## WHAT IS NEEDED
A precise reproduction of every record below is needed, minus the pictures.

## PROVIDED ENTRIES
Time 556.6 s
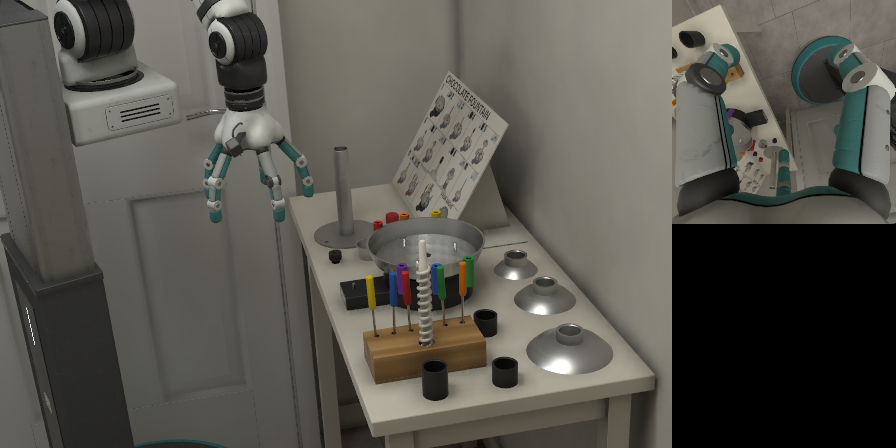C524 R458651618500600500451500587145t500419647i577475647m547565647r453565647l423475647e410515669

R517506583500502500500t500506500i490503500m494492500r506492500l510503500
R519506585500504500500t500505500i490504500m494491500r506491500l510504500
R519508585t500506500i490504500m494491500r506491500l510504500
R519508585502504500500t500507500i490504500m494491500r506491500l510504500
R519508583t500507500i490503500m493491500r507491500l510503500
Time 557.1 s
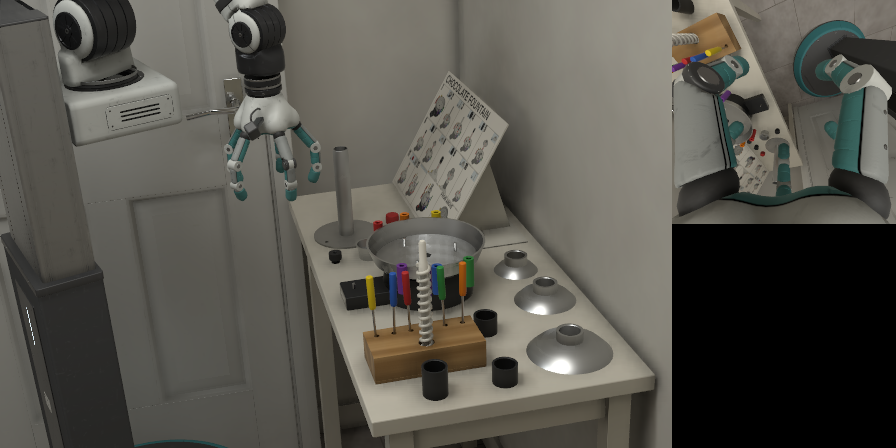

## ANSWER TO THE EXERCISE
Time 556.6 s
C524 R458651618500600500451500587145t500419647i577475647m547565647r453565647l423475647e410515669

R517506583500502500500t500506500i490503500m494492500r506492500l510503500
R519506585500504500500t500505500i490504500m494491500r506491500l510504500
R519508585t500506500i490504500m494491500r506491500l510504500
R519508585502504500500t500507500i490504500m494491500r506491500l510504500
R519508583t500507500i490503500m493491500r507491500l510503500
Time 557.1 s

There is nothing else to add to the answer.